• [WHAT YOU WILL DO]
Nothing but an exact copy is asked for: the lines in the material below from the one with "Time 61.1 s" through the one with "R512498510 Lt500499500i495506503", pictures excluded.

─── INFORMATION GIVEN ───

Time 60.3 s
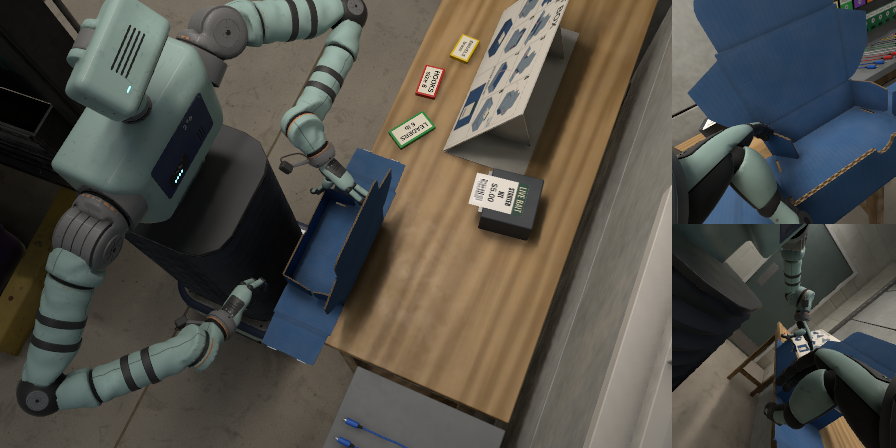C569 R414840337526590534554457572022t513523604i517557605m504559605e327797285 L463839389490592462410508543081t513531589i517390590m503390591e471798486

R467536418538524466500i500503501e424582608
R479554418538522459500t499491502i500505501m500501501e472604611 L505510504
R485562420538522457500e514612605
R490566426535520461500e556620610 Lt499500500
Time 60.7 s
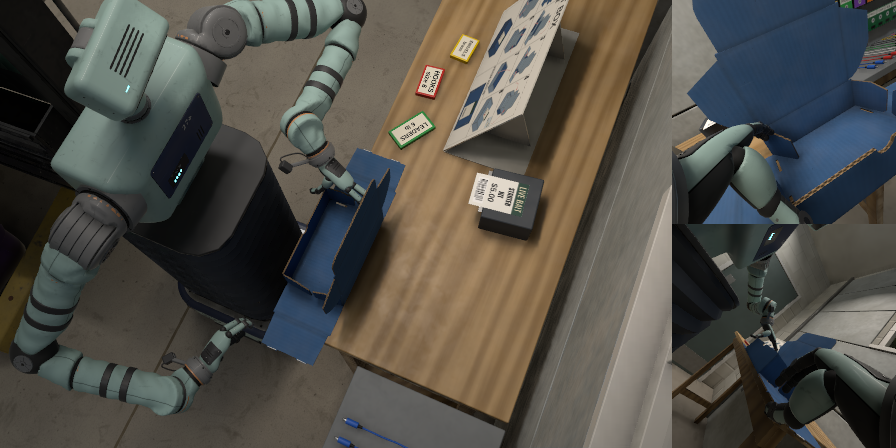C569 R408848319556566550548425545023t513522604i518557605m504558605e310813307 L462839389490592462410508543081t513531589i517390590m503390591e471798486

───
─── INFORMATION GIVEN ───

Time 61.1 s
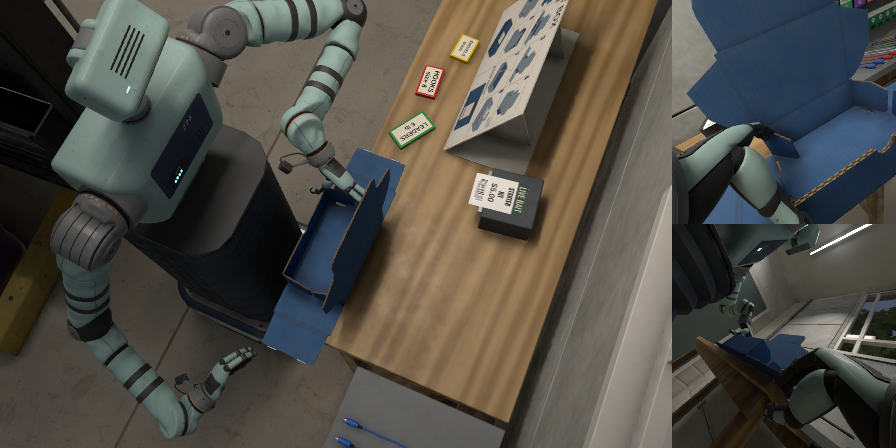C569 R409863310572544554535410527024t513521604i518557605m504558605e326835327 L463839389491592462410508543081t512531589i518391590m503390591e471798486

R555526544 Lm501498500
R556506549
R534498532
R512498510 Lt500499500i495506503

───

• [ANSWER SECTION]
Time 61.1 s
C569 R409863310572544554535410527024t513521604i518557605m504558605e326835327 L463839389491592462410508543081t512531589i518391590m503390591e471798486

R555526544 Lm501498500
R556506549
R534498532
R512498510 Lt500499500i495506503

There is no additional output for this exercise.